Este gen codifica una proteína de ensamblaje neuronal que ancla los receptores de neurotransmisores inhibidores al citoesqueleto postsináptico a través de la unión de alta afinidad a un dominio de subunidad del receptor y dímeros de tubulina . En tejidos no neuronales, la proteína codificada también se requiere para la biosíntesis del cofactor de molibdeno . Las mutaciones en este gen pueden estar asociadas con la condición neurológica hiperekplexia y también conducir a la deficiencia del cofactor de molibdeno .
Se han descrito numerosas variantes de transcritos empalmados alternativamente que codifican diferentes isoformas; sin embargo, actualmente no se conoce la naturaleza completa de todas las variantes de la transcripción. [8] La producción de variantes empalmadas alternativamente se ve afectada por regiones no codificantes dentro del gen. Se ha identificado un par de secuencias no codificantes 'yin-yang' que abarca gefirina . [10] Estas secuencias son opuestas entre sí y consisten en cientos de estados de nucleótidos divergentes. Ambos patrones son exclusivamente humanos y evolucionaron rápidamente después de separarse de su patrón de ADN ancestral. la gefirinaLas secuencias yin y yang prevalecen hoy en día en poblaciones que representan a todos los principales ancestros humanos.
La gefirina es una proteína multifuncional de 93 kDa que es un componente de la red de proteínas postsinápticas de las sinapsis inhibidoras . Consta de 3 dominios : dominio N terminal G, dominio C terminal E y un gran dominio enlazador no estructurado que conecta los dos. Aunque hay estructuras disponibles para los dominios G trimérico y E dimérico, no hay estructura disponible para la proteína de longitud completa, lo que puede deberse a la gran región no estructurada que hace que la proteína sea difícil de cristalizar. Pero un estudio reciente de la gefirina de longitud completa por dispersión de rayos X de ángulo pequeño muestra que forma predominantemente trímeros y que, debido a su larga región enlazadora, puede existir en un estado compacto o en cualquiera de los dos estados extendidos.[11]

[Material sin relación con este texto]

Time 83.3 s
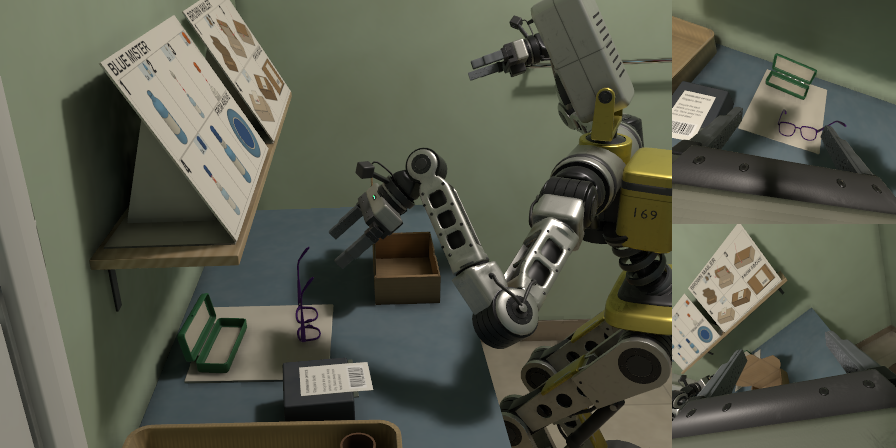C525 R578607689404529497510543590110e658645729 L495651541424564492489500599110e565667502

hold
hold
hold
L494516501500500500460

La mayoría de las veces, la tinción positiva de anticuerpos para gefirina en una sinapsis es consistente con la presencia de receptores de glicina y/o GABA A. Sin embargo, pueden ocurrir algunas excepciones, como en las neuronas de los ganglios de la raíz dorsal , donde la gefirina está ausente a pesar de la presencia de los receptores GABA A. [9] La gefirina se considera una importante proteína de andamiaje en las sinapsis inhibitorias, con una función análoga a la de PSD-95 en las sinapsis glutamatérgicas . [12] [13] La gefirina se identificó por su interacción con elreceptor de glicina , la principal proteína receptora de las sinapsis inhibitorias en la médula espinal y el tronco encefálico. Además de su interacción con el receptor de glicina, publicaciones recientes han demostrado que la gefirina también interactúa con el bucle intracelular entre las hélices transmembrana TM3 y TM4 de las subunidades alfa y beta del receptor GABA A. [14]

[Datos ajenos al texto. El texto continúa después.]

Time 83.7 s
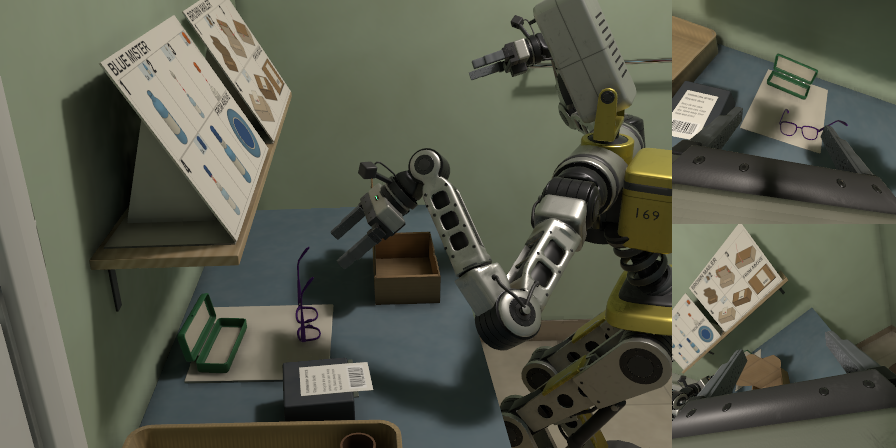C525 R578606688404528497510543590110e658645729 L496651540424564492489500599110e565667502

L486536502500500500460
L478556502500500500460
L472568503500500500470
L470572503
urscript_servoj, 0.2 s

La gefirina desplaza los receptores GABA del complejo GABARAP / P130 y luego lleva los receptores a la sinapsis. [15] Una vez en la sinapsis, la proteína se une a la colibistina [16] y la neuroligina 2 . [17] En las células, la gefirina parece formar oligómeros de al menos tres subunidades. Se han descrito varias variantes de corte y empalme que evitan esta oligomerización sin influir en la afinidad por los receptores. Sin embargo, afectan la composición de las sinapsis inhibitorias e incluso pueden desempeñar un papel en enfermedades como la epilepsia. [18]

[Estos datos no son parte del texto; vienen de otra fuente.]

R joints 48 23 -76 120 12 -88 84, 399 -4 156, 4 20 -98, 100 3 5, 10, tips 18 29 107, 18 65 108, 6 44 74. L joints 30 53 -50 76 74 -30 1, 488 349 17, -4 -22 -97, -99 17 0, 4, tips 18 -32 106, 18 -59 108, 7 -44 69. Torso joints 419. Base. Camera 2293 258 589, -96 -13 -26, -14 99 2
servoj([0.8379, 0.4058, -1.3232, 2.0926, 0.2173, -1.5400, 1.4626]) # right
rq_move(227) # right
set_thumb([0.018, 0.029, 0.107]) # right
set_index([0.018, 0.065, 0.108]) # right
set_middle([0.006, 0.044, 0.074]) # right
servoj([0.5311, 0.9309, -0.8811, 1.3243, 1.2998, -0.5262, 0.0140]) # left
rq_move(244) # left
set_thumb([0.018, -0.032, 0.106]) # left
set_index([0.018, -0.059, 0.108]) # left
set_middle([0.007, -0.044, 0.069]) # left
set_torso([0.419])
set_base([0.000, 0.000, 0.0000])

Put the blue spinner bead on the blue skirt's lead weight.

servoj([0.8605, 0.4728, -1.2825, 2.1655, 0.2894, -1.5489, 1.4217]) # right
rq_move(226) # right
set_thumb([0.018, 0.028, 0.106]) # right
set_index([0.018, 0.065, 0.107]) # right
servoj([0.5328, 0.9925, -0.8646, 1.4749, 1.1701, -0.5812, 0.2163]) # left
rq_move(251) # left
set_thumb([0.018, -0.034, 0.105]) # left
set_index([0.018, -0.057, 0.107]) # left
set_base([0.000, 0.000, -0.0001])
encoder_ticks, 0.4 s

Como se mencionó anteriormente, la gefirina también cataliza los dos pasos terminales de la biosíntesis de Moco. En el penúltimo paso, el dominio G N-terminal adenila la forma apo de la molibdopterina para formar la molibdopterina adenilada intermedia. En el paso terminal, el dominio E C-terminal cataliza la deadenilación y también el mecanismo de inserción del metal.